Thanks again for your responses, each one is making a jump in my understanding of PyMC and Bayesian modelling, and hopefully future readers will find them helpful too.

@DBCerigo you are welcome! I think hyper-prior and informative prior are magical things that are getting more and more appreciation! So a few more thought of your questions:

Yes. They are still stochastic nodes in the model; the different is that now they are related to each other through a common mean (you can think of this hyper mean as of the average of the individual mean of each binomial).

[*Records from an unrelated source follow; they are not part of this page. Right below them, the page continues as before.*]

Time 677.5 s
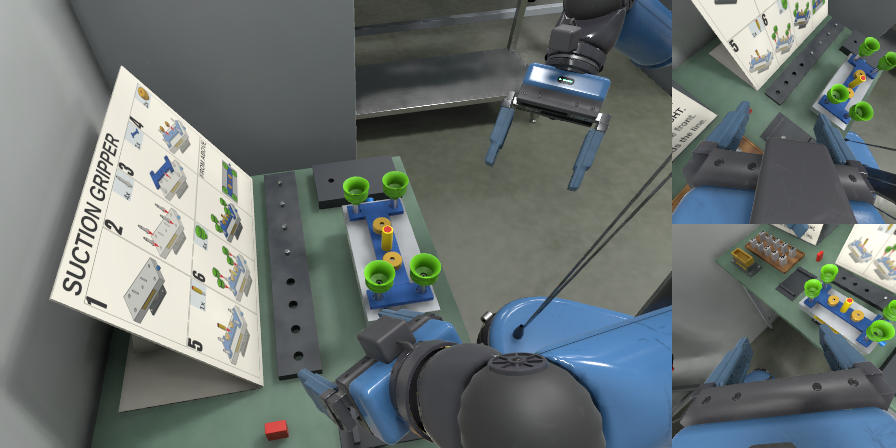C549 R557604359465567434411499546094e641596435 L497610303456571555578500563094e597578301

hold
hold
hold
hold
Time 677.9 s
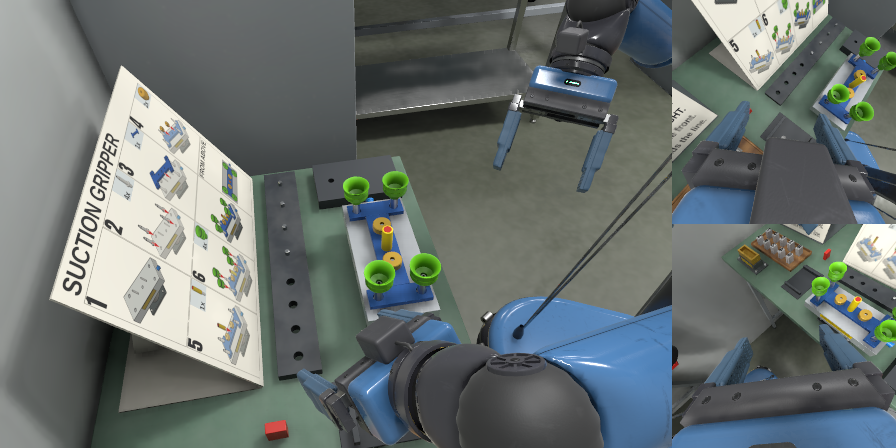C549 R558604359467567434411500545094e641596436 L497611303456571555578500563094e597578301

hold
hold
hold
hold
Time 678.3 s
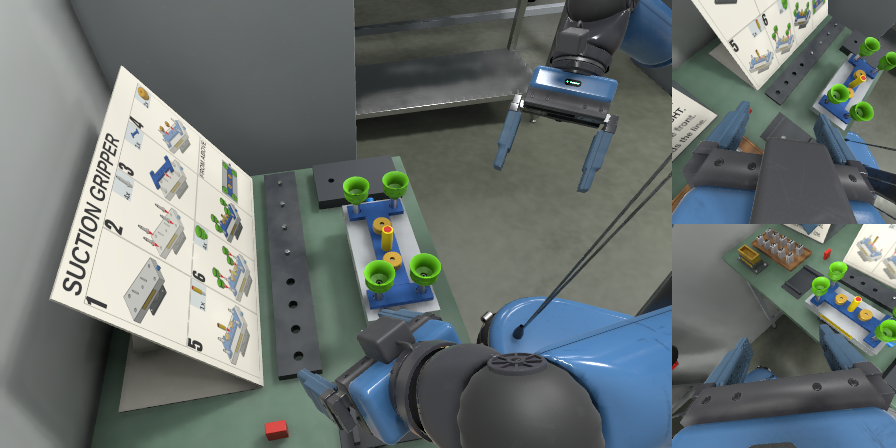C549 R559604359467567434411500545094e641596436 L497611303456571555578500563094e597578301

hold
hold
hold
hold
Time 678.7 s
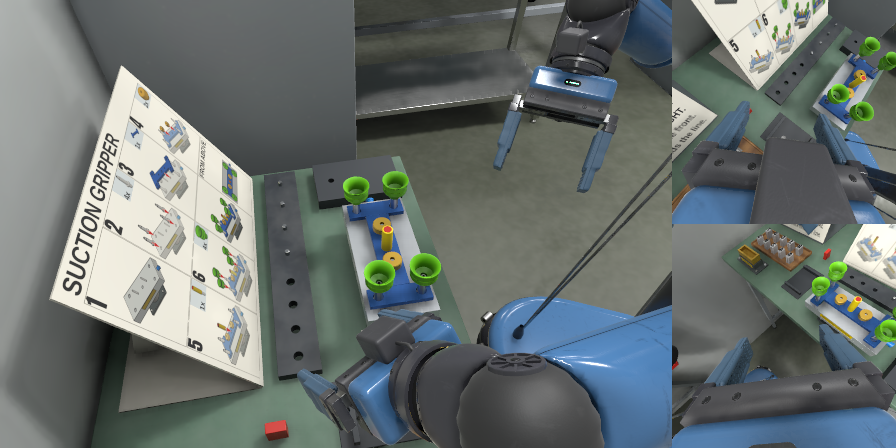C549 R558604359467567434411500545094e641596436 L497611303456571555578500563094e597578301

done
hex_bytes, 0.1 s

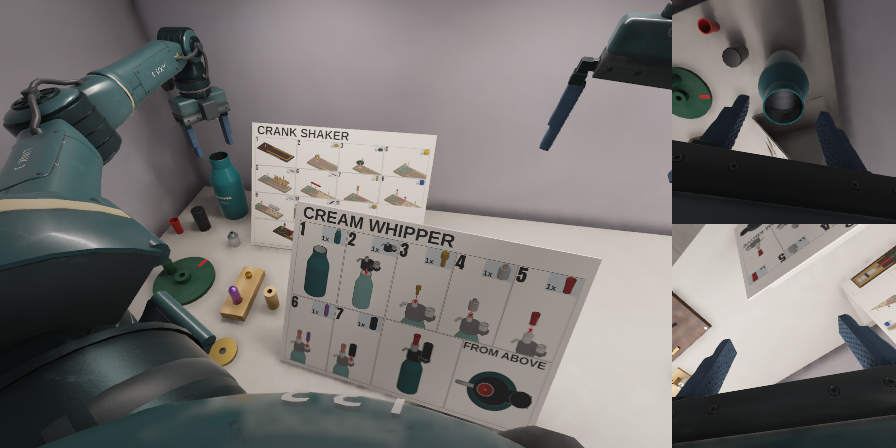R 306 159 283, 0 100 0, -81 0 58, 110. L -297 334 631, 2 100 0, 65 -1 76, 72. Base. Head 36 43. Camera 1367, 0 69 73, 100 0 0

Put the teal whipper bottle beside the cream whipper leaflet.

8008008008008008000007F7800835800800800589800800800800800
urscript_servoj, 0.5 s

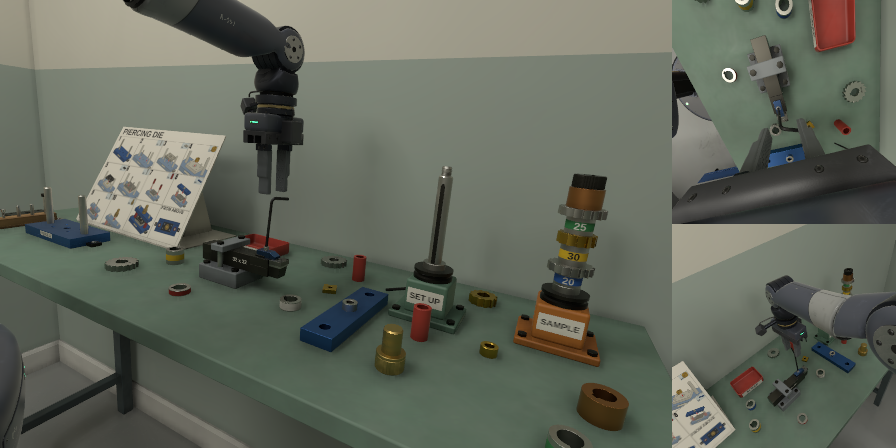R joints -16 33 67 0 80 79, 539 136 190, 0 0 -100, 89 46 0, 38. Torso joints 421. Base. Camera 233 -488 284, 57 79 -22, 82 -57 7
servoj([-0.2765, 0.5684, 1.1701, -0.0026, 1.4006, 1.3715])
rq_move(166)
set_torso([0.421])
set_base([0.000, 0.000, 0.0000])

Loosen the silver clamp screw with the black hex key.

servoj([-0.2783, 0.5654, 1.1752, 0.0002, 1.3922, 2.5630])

`RV.logp(model.test_point)` returns the sum of the logp of each p. To get the logp of each p you can do `RV.logp_elemwise`

Indeed this serves to “pull the value together”, and sometimes this is called shrinkage. In a more frequentistic point of view, in the non-hierarchical model you are inferring the binomial rate \$p_i\$ for each of the 3 cases using an estimator (here it is the average), and in principle, you can not generalise to a new case. To generalise to a new case you might pull the information in all the 3 seen cases by computing (\$p_1\$ + \$p_2\$ + \$p_3\$)/3. But since the trial number is not the same in these 3 cases, you might want to give more weight to the case with more trials. The hierarchical model above, the hyperprior could think of as a clear way to get this weighted average.
I would interpret the hyper-prior as the common average across cases.

I think hierarchical or not it is not directly related to prediction performance. It is a way to incorporate information. If mechanically the three cases is non-related to each other, it might not make sense for them to share a common hyper mean.